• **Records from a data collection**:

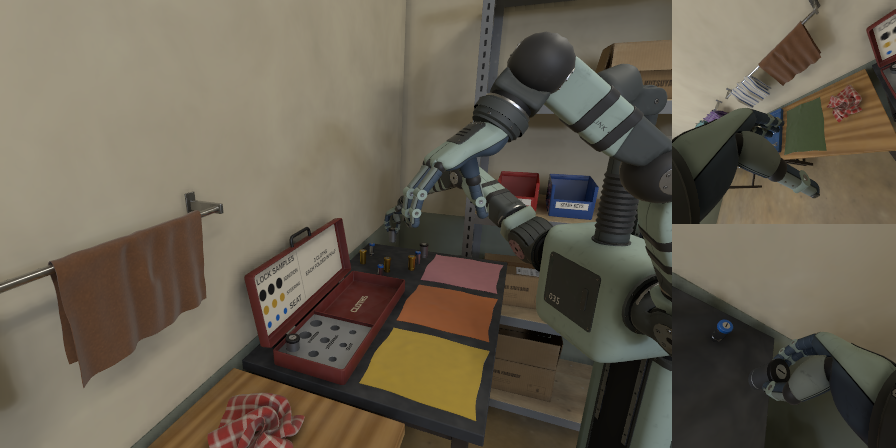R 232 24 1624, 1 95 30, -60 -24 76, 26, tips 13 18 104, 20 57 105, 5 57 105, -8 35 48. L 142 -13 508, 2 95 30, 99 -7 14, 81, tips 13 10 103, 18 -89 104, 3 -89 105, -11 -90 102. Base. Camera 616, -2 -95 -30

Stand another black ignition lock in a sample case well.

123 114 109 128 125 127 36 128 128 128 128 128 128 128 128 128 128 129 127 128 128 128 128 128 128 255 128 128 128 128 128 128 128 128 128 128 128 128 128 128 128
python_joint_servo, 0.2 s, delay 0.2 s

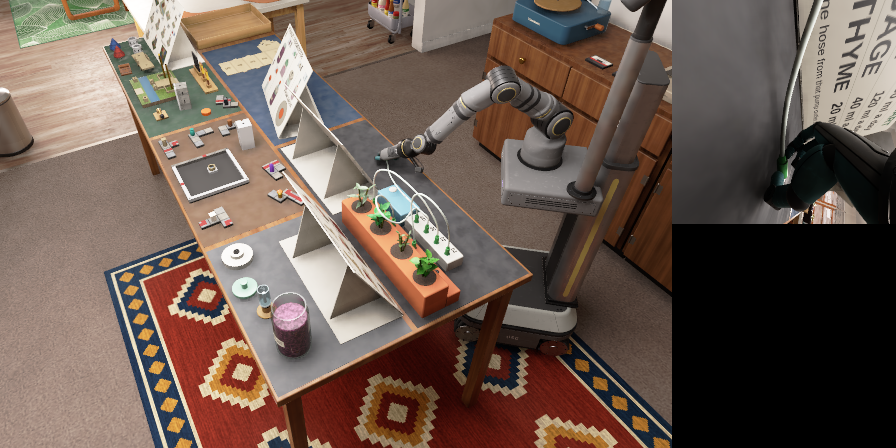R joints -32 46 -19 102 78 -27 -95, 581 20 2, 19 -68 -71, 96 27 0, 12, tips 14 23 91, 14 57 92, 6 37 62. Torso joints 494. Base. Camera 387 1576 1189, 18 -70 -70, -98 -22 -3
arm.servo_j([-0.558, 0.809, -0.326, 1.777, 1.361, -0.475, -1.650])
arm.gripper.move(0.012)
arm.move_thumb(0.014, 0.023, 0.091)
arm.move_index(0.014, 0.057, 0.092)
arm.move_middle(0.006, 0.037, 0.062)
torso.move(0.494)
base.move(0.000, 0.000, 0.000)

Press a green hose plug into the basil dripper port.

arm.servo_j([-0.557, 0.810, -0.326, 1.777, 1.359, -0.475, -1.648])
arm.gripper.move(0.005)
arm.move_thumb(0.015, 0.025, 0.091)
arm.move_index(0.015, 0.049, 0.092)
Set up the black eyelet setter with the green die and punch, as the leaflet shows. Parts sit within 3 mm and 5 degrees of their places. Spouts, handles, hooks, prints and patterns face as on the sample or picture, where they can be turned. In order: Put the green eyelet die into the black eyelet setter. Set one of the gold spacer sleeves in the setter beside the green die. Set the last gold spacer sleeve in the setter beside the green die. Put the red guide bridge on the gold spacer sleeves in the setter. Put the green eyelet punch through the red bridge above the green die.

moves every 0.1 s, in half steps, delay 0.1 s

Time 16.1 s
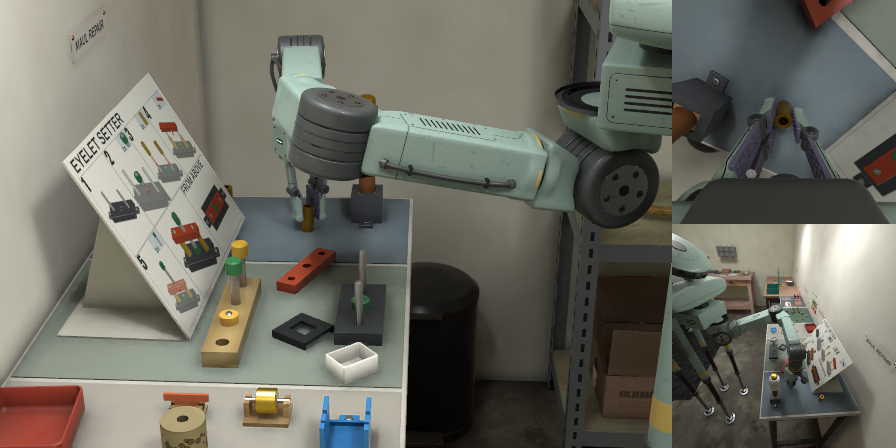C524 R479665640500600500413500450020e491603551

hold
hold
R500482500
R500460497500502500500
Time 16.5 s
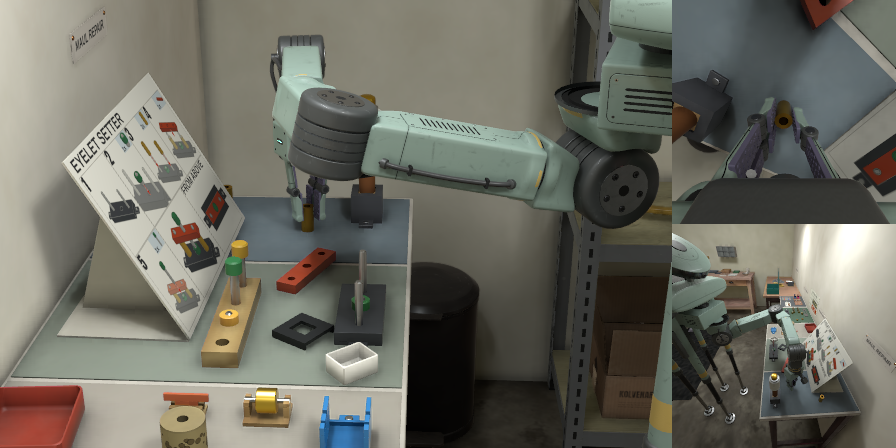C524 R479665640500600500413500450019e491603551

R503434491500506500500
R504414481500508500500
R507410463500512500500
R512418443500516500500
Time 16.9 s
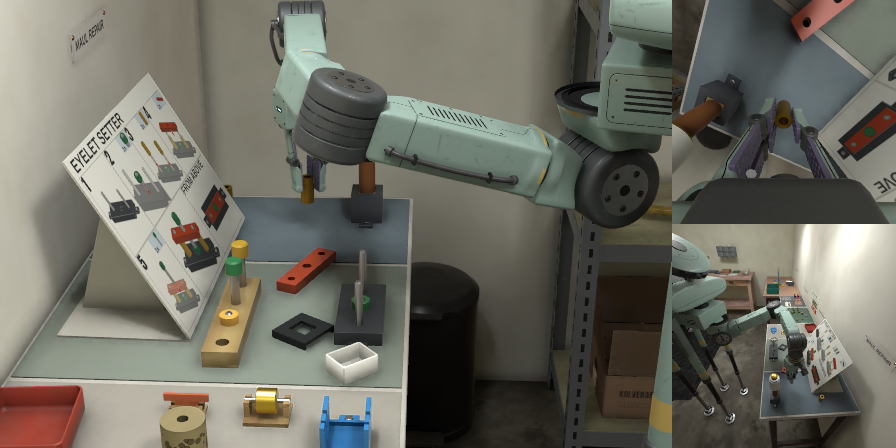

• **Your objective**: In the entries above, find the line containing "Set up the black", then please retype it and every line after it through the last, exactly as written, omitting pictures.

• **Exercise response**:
Set up the black eyelet setter with the green die and punch, as the leaflet shows. Parts sit within 3 mm and 5 degrees of their places. Spouts, handles, hooks, prints and patterns face as on the sample or picture, where they can be turned. In order: Put the green eyelet die into the black eyelet setter. Set one of the gold spacer sleeves in the setter beside the green die. Set the last gold spacer sleeve in the setter beside the green die. Put the red guide bridge on the gold spacer sleeves in the setter. Put the green eyelet punch through the red bridge above the green die.

moves every 0.1 s, in half steps, delay 0.1 s

Time 16.1 s
C524 R479665640500600500413500450020e491603551

hold
hold
R500482500
R500460497500502500500
Time 16.5 s
C524 R479665640500600500413500450019e491603551

R503434491500506500500
R504414481500508500500
R507410463500512500500
R512418443500516500500
Time 16.9 s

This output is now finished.